Cristina even wants the AUH to continue to exist and coexist with the SBU, but to eliminate the entire family of social plans of the national government such as the Enhance Work, the Food Card and the Argentina Hace. To put it another way: her idea is to take support away from all social organizations, especially the Evita Movement. “The Evita Movement says that all these people are part of what they call ‘the popular economy’. For us that is a verse. There is no popular economy. Economy there is only one and it is the one that all economically active people know, “one of the leaders of La Cámpora told Clarín that he knows the details of what Cristina wants in that field.

In the Government they anticipate that the State has no way of obtaining financing for a plan of these characteristics. Martin Guzman He already told Zabaleta at the end of last year that an idea of ​​that style is not possible to finance. Once again, La Cámpora has an answer for this prevention. “Let’s look because with the sane it goes more or less. We have to see who we are going to ponder as companions and companions who lead, to try to cross that border because if not, they tell us ‘you can’t’ here with the Universal Basic Salary or ‘no, fiscally it can’t be done. Let people die of hunger, because fiscally…’ I say: what the hell? Let’s look to see where we got itwho do we have to fight with, where do we have to go to resolve this situation,” he said last week Andres “Crow” Larroqueone of the heads of La Cámpora and Minister of Community Development of the province of Buenos Aires.
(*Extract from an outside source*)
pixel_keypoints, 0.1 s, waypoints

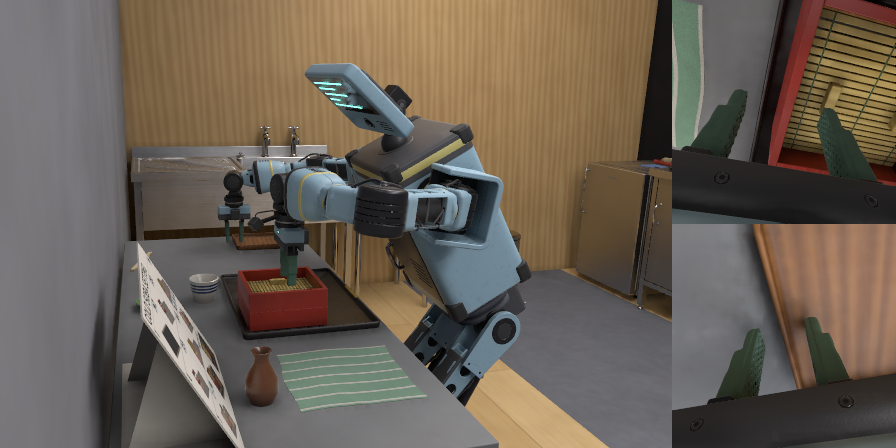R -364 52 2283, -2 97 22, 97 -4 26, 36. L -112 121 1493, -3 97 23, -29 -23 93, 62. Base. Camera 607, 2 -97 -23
The vice president wants to put this issue at the center of next year’s presidential replacement campaign. Again Larroque explained it in a more stark way. “We are in discount time, if we do not react, because the elections are already, if it was not clear, the only way, and I say it again, that we have a chance (…) If we do not generate events of political magnitude that pierce the mediatic siege… Everyone found out about the AUH”, explained the Axel Kicillof official.